SQL is a great one because I've found so many devs either know nothing, or so bare minimum that it's easy to become the SQL guy on a team just because you're familiar with window functions. There's a lot of SQL out there too, and nothing has dethroned it after probably near 50 years now and I don't see anything coming close.

It's also one of the best bang-for-your-buck things to learn, time to usefulness wise. Whether you're writing JS, Java, C#, Python, Ruby, etc and have a backing DB - SQL is probably associated with the project. When it comes to NoSQL, there's a lot of great stuff out there for specific situations, but the querying is either fairly simple (with complexity on the application code or infra), or the query languages are very specific and less applicable to other software.

The core of SQL is very versatile and it'll be there whether you're at a three person startup or Wells Fargo.

I addition, the industry has repeatedly attempted to kill SQL, but it lives on.
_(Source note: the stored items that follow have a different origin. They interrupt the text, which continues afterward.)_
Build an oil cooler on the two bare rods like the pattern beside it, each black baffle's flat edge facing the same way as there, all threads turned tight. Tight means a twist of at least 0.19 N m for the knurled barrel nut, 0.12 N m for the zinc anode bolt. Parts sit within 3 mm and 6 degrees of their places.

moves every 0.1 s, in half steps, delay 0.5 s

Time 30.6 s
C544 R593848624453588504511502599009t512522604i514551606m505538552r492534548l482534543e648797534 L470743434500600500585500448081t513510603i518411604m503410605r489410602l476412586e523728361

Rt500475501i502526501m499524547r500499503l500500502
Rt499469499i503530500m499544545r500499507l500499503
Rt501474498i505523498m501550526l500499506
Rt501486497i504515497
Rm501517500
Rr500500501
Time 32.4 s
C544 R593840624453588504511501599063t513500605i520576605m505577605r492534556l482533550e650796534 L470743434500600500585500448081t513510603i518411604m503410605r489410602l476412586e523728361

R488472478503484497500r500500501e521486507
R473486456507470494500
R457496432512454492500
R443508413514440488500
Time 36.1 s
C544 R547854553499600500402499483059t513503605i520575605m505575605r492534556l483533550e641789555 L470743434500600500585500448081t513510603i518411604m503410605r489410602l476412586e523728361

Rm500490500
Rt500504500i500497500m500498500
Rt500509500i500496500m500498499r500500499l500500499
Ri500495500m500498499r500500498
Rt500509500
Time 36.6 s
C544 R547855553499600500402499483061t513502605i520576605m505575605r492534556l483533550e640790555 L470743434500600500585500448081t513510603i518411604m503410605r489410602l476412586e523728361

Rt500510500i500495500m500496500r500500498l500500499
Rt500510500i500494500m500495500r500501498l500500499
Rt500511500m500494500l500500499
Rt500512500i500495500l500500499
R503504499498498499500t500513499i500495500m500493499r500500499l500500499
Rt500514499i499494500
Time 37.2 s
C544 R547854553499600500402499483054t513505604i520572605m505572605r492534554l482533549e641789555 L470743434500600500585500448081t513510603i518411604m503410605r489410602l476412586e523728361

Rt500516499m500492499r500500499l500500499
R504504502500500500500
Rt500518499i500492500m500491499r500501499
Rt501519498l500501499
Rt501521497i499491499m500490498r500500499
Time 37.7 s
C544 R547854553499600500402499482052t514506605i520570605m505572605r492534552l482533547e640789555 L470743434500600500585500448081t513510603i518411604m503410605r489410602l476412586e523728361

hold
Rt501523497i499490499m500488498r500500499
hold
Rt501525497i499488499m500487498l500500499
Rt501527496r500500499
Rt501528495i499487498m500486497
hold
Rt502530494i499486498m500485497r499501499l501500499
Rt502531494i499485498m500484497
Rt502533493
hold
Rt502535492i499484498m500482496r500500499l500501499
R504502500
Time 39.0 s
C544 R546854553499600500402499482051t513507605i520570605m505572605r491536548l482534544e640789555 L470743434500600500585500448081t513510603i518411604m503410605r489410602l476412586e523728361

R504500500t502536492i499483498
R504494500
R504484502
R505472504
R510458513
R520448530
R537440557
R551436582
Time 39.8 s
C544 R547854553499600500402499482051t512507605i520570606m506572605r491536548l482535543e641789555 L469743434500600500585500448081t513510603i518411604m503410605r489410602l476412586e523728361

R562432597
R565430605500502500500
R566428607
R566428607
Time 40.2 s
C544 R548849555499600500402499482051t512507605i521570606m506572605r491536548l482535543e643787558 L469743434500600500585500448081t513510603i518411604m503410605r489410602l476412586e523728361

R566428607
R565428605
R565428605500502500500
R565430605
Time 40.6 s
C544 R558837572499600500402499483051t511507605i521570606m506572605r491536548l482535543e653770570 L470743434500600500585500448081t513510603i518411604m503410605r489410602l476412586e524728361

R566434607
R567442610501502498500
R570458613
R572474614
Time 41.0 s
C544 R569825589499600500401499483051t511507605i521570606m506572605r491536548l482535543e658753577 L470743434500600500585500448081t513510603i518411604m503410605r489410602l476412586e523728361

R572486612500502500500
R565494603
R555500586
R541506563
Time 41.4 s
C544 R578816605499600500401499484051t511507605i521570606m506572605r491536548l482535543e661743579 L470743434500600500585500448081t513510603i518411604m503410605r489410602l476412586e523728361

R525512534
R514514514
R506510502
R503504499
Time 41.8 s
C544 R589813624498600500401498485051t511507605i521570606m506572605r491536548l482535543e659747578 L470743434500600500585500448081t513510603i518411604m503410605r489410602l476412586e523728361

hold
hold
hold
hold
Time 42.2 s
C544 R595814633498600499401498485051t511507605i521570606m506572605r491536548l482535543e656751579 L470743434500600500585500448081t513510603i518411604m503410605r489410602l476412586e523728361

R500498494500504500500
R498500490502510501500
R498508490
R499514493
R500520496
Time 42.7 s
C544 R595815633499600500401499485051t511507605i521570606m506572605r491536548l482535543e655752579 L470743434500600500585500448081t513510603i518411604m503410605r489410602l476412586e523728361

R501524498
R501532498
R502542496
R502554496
The level of survivorship bias SQL has achieved is only matched by C.
Can you give some examples for "repeatedly tried to kill SQL"?

For me it's only KeyValue/NoSQL (which trades/focuses on some ACID traits over others) and various incarnations of ORMs (which try to normalize different SQLs and map it to your familiar OOP programming language) that come to mind.

However they are either orthogonal or complementary to SQL.

Funny that for you Java and JavaScript are classic.

After initial big corporate SOAP/servlets buzz in 1990s, Java itself was trending down for a while. Stuff we have now (mostly due to borrowing a lot of good things from C# and other even more "dynamic" languages) gave it second life.

Well also strong PR and push for it in academia (because there were many big corporate jobs for it). But without improvements it had (and continues to have) - it would've ended like Visual Basic.

And I'll leave JavaScript mini history lesson (or rant) to someone else

I've been thinking about this for a while. I mostly do js/ts[full stack]. But having C# or Java under my belt would probably be a good idea, those two aren't going away anytime soon. Plus docker and k8s.